At last the boat came to a stop right next to the shore. I thought I heard the sound of someone ripping up lumber from the floor of the vessel, and a man soon appeared carrying a long piece of joist, which he had apparently torn from the flooring. With some difficulty he managed to bridge a gap between the boat and a rock on the shore. The captain called for us to come on board.

I was chosen to go over first. I experienced all sorts of fearful sensations as I walked across that shaky plank. Beneath me I could see the water foaming and dashing against the rocks, and knew that a misstep would mean death. The next to come over were the dogs. Pete seemed thoroughly scared, and it was only after much urging that he picked his way across. Mrs. Gregory refused to come alone. She wept, and cried that she could never make it.

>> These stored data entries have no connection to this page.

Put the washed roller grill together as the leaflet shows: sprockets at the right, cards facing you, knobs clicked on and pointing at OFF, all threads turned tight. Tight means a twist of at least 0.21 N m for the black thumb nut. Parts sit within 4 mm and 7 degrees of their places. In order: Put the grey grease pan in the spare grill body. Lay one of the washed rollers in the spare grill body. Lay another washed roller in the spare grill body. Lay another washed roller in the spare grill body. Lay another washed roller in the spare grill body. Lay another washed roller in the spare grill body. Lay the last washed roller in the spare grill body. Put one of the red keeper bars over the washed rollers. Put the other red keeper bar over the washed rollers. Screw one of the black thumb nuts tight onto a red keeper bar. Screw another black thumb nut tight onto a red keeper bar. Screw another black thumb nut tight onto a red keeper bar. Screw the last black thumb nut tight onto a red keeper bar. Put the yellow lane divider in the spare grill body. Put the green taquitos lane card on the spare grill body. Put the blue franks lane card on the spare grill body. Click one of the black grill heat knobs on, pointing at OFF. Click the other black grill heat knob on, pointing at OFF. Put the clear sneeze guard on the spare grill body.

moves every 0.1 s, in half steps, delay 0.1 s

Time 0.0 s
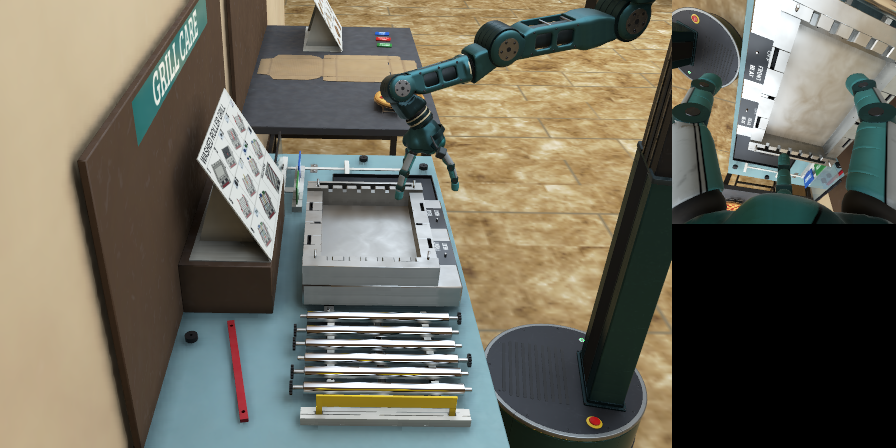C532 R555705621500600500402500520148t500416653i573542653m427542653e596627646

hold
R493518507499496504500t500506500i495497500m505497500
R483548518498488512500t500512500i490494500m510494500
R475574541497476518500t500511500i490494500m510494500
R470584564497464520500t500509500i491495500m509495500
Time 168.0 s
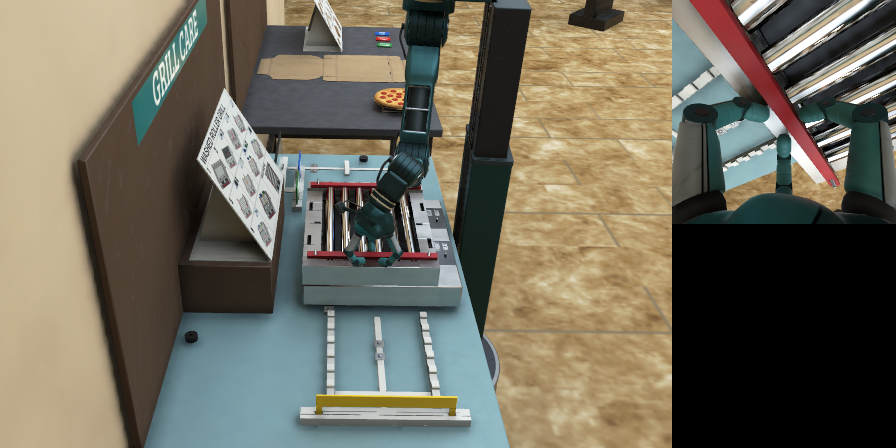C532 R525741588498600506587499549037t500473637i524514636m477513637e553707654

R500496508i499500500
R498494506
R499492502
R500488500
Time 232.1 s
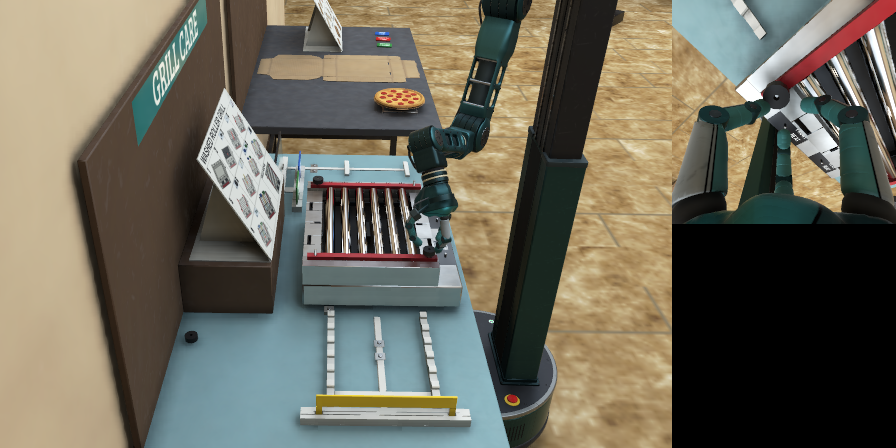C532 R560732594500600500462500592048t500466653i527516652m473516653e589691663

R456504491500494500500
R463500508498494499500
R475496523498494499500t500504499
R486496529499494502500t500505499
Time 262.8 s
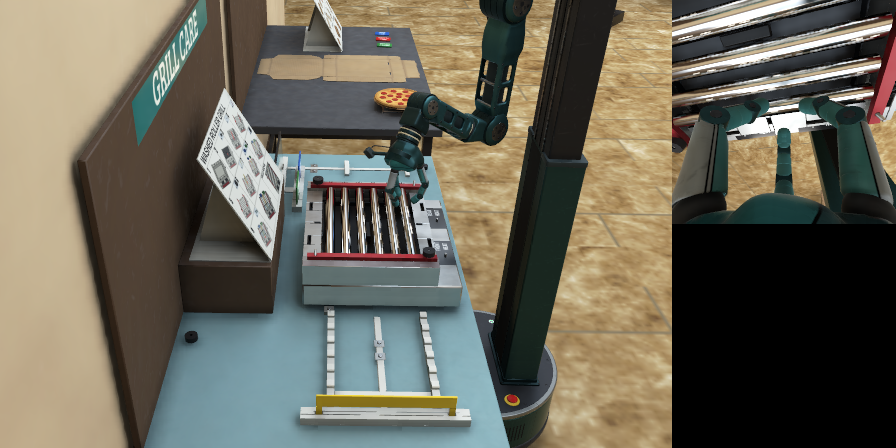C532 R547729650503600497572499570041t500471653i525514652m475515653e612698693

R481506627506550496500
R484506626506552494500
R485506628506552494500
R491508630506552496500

Our calls and begging were useless.

Women in the Locker Room

By Maggie Holeman; Publications Consultants; $15.95

What it's about: Growing up in a challenging family gave Maggie Holeman the determination to go against the system and prevail. During her career at the Anchorage airport, Maggie was instrumental in getting separate bathrooms, locker rooms, and hair regulations for women. Maggie was the first woman to achieve the award of weapon proficiency, making her the top gun at the Sitka Police Academy. She developed and became one of the first field-training officers at that airport in both police and fire. Maggie received a legislative commendation for bravery for her response to the YC-122 crash. After earning her bachelor's degree in criminal justice, she worked as an adult probation and parole officer for the State of Alaska and Boys Detention at McLaughlin Youth Center. After 23 years with the state, Maggie retired to the small community of Hope, population 150, where she runs a well known bed and breakfast and finds her days peaceful, without turmoil.

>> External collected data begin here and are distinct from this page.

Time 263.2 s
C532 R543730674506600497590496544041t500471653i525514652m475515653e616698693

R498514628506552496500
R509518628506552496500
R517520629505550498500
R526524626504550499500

Excerpt: Dad was one of the first white men to speak the Athabaskan language fluently in Alaska, even before it was a written language. On the nights when he drank his whiskey, his legs crossed in his green recliner and chanting Athabaskan, I didn't appreciate the language. In fact, I hated it because he only chanted it when he was intoxicated. Beside him in the green chair were his un-filtered Lucky Strikes and an ice-filled glass of amber-colored destruction, which he constantly refilled until the spirits consumed him into an unconscious state.

Margaret Loomis David, my mother, was born in Mobile, Alabama, on Dec. 25, 1912, and had always been robbed of gift-giving extravaganzas. We tried to make her feel special by wrapping presents in birthday paper as well as Christmas paper, and baking her birthday cake. I remember her crooked smile and red lipstick, her gray hair and dark eyes. The scent of her perfume, Shalimar, stayed with me for years after her death. I can still see her sitting on the end of our couch, cigarette smoke wafting in the air, her left leg securely tucked under her. Once a week my mom would visit the beauty parlor just up the street to have her hair shampooed and curled. The bounce and color in her hair was eventually replaced with bobby-pins and hairspray and blue dye.

When the three of us kids came home from elementary school we tossed our school books onto the fireplace mantle, wired from our day and desperate for play. But our excitement would disturb her peace, and our world would become darkened like hers. Only moments after arriving into the 1953 flat-roofed house my father had built, we felt her damaged spirit as she sat there sipping on her whiskey, her near daily ritual. Her empty words "How was your day?" were a vacuous question.

The population of Anchorage in 1951, the year I was born, was 47,000. Located 61 degrees north, it is just north of Oslo, Norway, and St. Petersburg, Russia. It is a subarctic climate with the Northern Boreal Forest. Anchorage is located at the base of the Chugach Mountains and alongside the treacherous Cook Inlet waters of Southcentral Alaska. We lived one block south of the city limits in Anchorage, on 16th Avenue between L and K streets. It was a nice middle-class neighborhood with lots of kids. Almost everyone knew each other.